Thanks Peter - very helpful explanation of the economics and politics. What do you think about notion proposed by some economists, that while inflation is a global phenomenon, the Fed's Covid stimulus has left the US in much better economic shape than the rest of the world? If that's true, what do you think the Biden administration could do to shift the myopia of Americans who only compare their well-being to some (perhaps) unrealistic benchmark and not globally?

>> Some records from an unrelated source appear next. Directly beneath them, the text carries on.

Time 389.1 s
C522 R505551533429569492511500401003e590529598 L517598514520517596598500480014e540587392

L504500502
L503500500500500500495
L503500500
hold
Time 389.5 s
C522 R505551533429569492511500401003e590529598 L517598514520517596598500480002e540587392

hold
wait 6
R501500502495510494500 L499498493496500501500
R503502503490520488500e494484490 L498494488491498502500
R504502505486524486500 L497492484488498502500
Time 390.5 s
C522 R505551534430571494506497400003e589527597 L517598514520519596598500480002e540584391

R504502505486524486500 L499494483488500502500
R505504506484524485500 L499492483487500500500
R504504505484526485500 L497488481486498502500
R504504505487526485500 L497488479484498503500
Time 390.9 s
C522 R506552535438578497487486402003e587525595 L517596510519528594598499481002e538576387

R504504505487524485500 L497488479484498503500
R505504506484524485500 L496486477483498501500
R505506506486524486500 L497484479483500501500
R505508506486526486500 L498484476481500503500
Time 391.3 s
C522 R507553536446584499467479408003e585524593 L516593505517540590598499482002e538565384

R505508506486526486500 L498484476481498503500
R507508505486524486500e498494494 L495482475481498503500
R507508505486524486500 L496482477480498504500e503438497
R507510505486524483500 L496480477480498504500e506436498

It's not correct to say that Republicans were profligate during the Trump administration. During the COVID recession, we had a realistic concern about deflation. Petroleum prices, for a short time, were negative, if that's the word for it. So the government and the Federal Reserve were right to inject a lot of cash into the economy. Sure, some (or many) businesses didn't need PPP "loans," and not everyone needed rent relief, but on balance measures such as these enabled us to avoid a far worse economic setback than we experienced. But when the Biden administration took over, was additional COVID relief necessary to the tune of $1 trillion? Probably not. Where did we cross the line of spending so that the present inflation became inevitable? And why are we still imposing tariffs on Chinese imports, assuming, as many Democrats would say, that Trump's tariffs were always a bad idea?
I'm inclined to be more simplistic.
COVID in Russia put pressure on Putin who then attacks Ukraine to deflect criticism. Putin can now blame suffering in Russia on externals, and the the people go along with it; another Big Lie foisted on an oppressed population. By all accounts the war is popular in Russia, but the fact is that it doesn't matter if they do or not. Few will openly dispute the State, and those that protested have been imprisoned.

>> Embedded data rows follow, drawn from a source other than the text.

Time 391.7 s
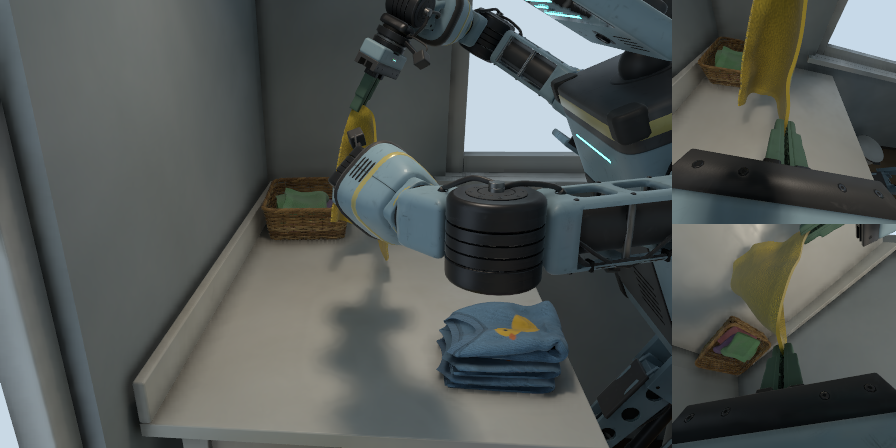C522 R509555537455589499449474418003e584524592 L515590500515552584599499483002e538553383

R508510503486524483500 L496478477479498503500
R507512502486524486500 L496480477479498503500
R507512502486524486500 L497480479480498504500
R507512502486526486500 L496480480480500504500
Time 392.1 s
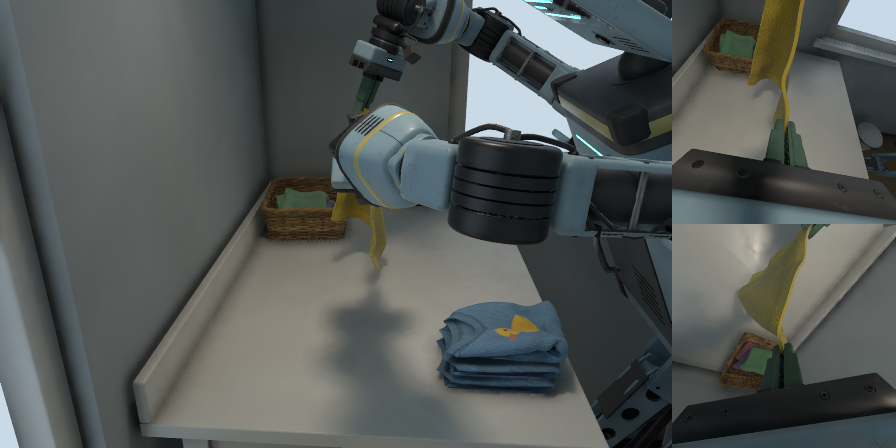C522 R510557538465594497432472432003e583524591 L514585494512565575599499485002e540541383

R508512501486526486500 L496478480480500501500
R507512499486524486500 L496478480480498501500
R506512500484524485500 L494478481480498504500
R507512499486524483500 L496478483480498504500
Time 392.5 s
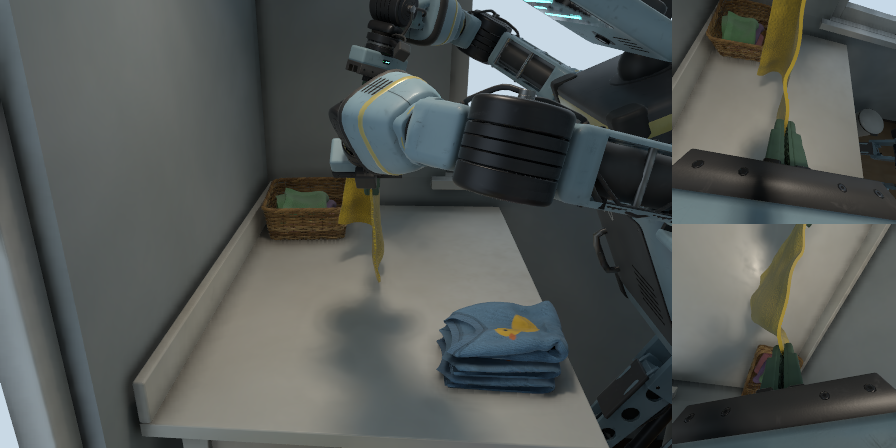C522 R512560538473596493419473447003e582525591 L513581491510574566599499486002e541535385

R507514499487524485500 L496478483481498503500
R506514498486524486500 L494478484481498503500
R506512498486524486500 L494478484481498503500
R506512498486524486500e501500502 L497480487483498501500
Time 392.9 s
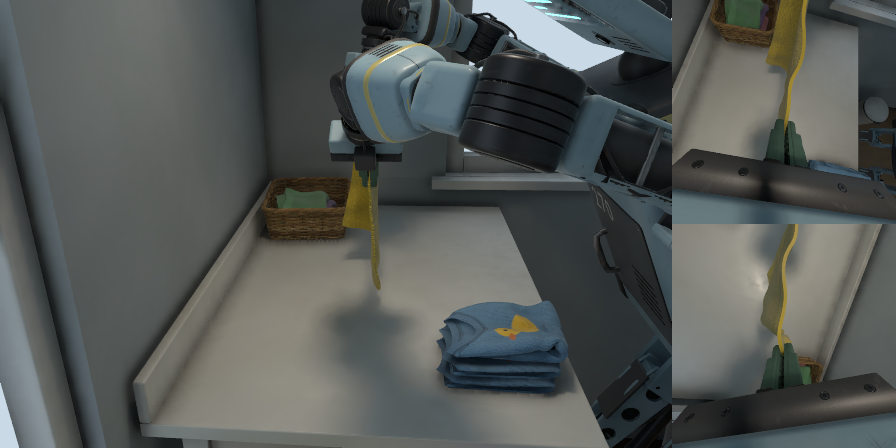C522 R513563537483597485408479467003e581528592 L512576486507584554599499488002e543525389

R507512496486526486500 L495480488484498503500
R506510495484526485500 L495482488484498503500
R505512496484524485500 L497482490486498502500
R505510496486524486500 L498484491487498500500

The World economy, already traumatized by the pandemic, stretched financially, freezes.
Even before COVID I was of the opinion that low interest rates masked the effects of income inequality and it appears I was correct. The market sell-off is a return to the mean. Interest rates rises will be absorbed by lower home prices, among other adjustments.
The solution is the repeal of the Republican tax cuts.
During George W. Bush's 2nd term, the economy melted-down due to bad real estate mortgages. We hit a recession from about 2007 through about 2013. Real estate lost lots of its fair market value. George Bush lost the support of huge numbers of conservatives due to his bungling and corruption. Today, the Bushes are unwelcome in the Republican Party. They are outliers.
In light of that, and in light of Joe Biden's horrendous presidential performance thus far, I'm wondering how long it's going to take for Democrats (and Peter Sage) to accept reality, and publicly turn-on Joe Biden.